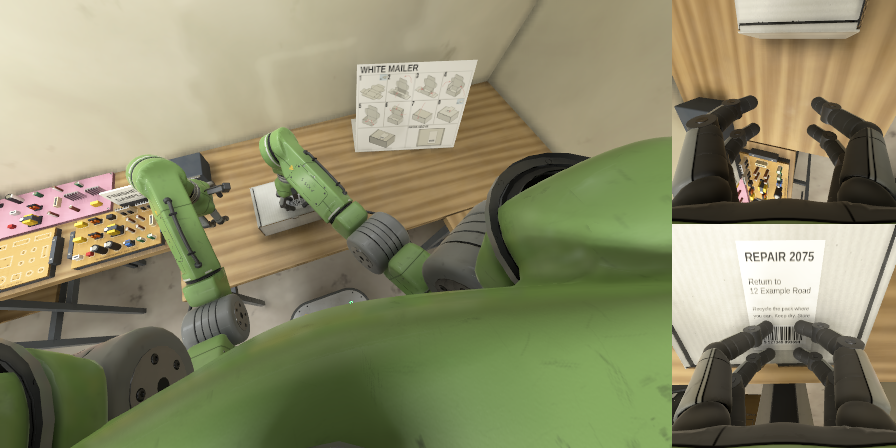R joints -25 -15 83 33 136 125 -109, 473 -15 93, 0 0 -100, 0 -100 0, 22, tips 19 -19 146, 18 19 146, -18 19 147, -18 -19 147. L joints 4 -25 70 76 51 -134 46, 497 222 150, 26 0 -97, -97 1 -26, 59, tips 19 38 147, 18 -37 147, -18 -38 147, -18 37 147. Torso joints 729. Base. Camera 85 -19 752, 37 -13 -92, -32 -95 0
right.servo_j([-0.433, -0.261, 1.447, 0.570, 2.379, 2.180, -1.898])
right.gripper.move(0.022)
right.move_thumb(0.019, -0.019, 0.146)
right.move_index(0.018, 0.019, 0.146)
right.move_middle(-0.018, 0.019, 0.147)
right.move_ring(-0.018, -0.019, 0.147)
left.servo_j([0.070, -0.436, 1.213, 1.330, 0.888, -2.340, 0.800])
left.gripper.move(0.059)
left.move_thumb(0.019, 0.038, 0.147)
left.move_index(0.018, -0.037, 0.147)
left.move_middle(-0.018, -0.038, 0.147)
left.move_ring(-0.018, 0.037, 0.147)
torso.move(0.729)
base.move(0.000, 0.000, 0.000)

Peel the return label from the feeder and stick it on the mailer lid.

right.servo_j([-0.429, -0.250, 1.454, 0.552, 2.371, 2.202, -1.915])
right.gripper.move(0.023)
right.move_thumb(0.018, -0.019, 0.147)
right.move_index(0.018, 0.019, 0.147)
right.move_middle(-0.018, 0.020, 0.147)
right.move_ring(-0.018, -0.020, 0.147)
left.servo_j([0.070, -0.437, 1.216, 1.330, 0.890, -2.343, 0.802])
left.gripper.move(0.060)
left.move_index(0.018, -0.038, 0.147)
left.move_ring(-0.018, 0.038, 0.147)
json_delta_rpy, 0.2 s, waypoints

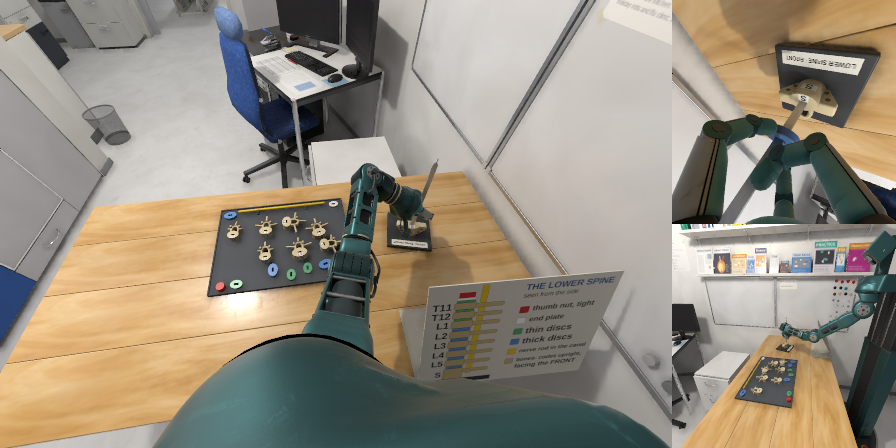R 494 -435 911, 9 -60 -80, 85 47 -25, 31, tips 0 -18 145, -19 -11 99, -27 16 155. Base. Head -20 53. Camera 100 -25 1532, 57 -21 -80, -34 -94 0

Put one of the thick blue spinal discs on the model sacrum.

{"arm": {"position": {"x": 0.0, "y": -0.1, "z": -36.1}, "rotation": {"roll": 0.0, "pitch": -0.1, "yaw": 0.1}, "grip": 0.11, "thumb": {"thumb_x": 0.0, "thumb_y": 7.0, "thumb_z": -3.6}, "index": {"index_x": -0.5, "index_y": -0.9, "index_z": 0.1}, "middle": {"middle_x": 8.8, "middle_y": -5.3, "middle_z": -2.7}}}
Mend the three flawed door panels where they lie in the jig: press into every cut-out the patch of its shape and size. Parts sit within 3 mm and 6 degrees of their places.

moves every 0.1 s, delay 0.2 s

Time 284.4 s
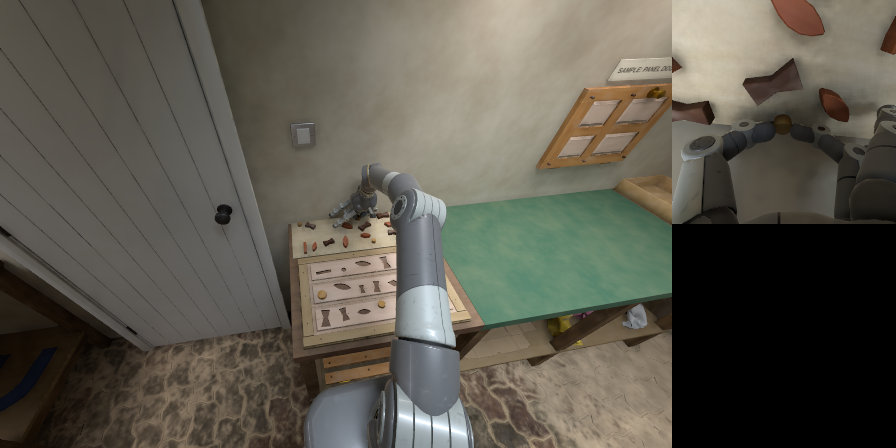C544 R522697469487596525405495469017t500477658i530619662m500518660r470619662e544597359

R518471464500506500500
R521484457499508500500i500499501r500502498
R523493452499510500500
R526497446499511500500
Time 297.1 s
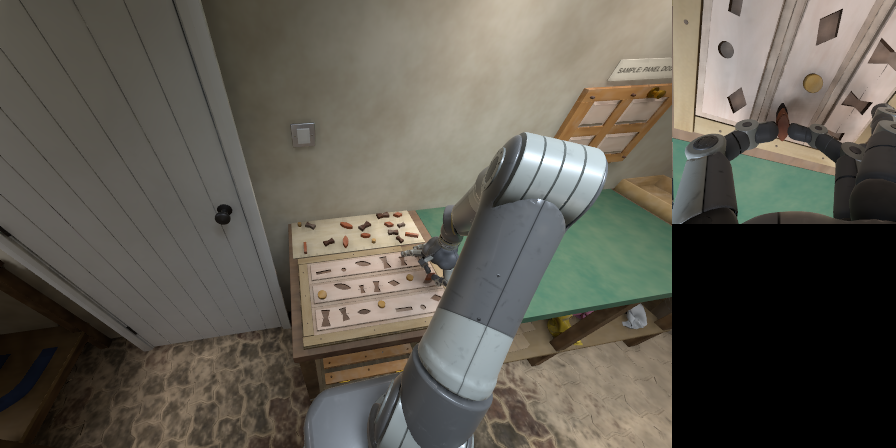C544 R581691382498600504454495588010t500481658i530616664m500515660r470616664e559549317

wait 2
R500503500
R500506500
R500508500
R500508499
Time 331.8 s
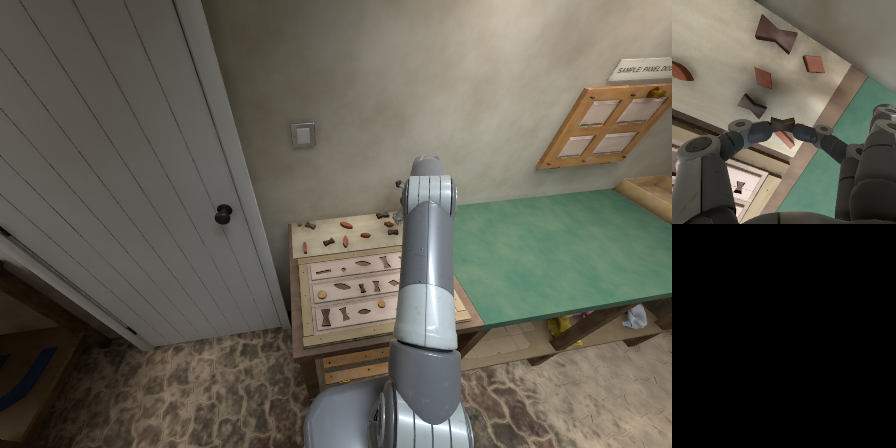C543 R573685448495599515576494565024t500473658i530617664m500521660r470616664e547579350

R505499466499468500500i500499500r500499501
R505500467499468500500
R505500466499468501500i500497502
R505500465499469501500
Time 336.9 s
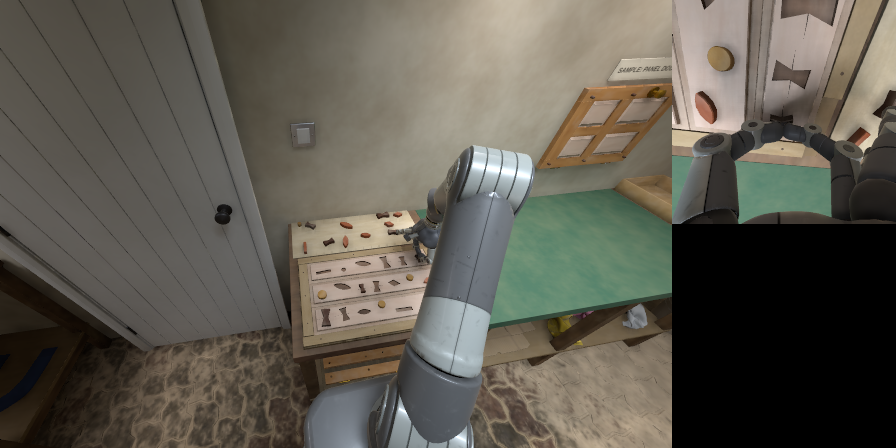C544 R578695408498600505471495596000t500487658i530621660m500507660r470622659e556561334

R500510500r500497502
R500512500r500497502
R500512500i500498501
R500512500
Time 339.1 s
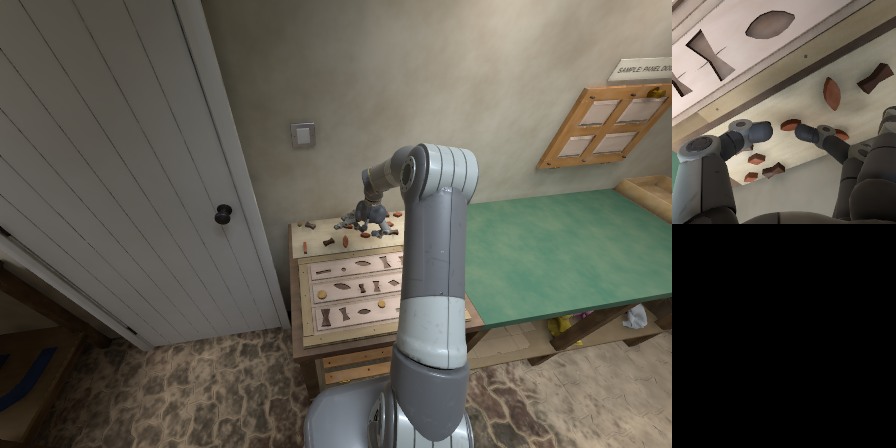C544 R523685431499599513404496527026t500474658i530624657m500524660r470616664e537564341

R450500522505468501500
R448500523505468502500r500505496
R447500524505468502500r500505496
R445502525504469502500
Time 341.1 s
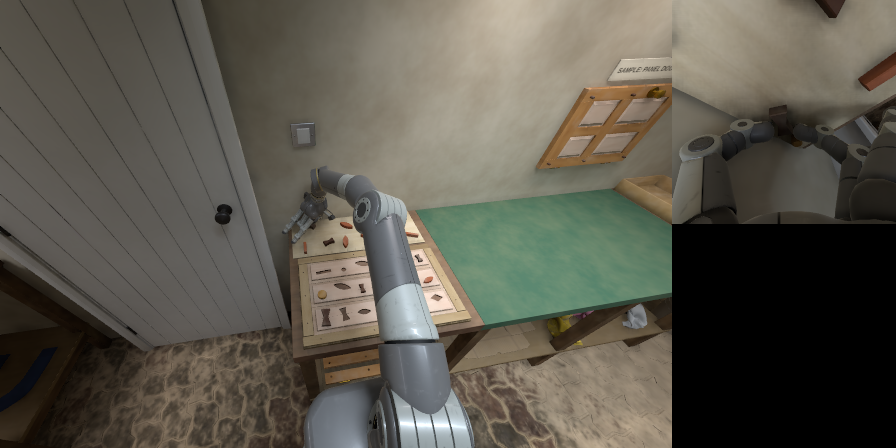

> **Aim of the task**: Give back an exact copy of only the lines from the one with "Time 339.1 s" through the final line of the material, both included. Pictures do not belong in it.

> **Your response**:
Time 339.1 s
C544 R523685431499599513404496527026t500474658i530624657m500524660r470616664e537564341

R450500522505468501500
R448500523505468502500r500505496
R447500524505468502500r500505496
R445502525504469502500
Time 341.1 s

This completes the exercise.